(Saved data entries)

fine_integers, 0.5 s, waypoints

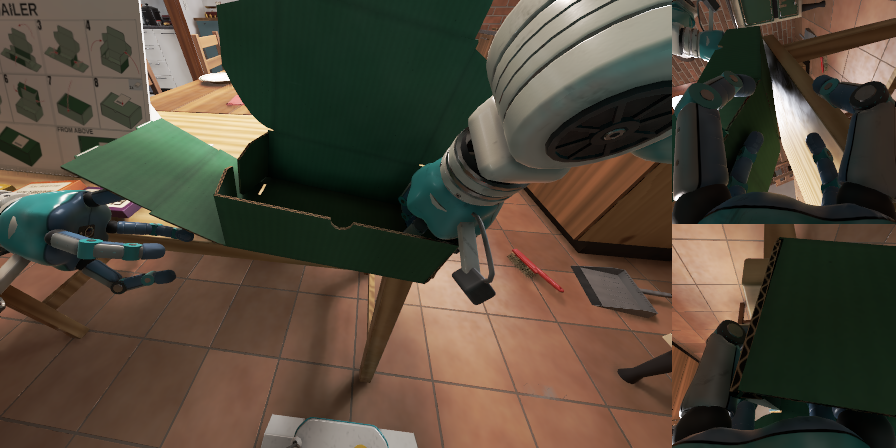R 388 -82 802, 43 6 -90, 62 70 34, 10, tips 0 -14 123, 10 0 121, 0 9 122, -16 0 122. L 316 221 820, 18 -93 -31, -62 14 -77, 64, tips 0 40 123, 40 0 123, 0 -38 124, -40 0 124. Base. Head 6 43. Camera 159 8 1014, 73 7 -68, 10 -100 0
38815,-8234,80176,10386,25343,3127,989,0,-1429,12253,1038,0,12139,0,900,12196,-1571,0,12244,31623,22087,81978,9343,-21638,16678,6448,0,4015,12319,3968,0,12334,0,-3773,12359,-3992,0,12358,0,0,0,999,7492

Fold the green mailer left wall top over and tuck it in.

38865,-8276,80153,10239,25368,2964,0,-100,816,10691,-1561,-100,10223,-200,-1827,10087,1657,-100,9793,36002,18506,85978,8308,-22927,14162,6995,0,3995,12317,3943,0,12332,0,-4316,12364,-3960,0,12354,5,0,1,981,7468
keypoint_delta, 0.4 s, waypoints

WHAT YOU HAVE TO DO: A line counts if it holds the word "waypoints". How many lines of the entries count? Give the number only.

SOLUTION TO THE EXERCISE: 2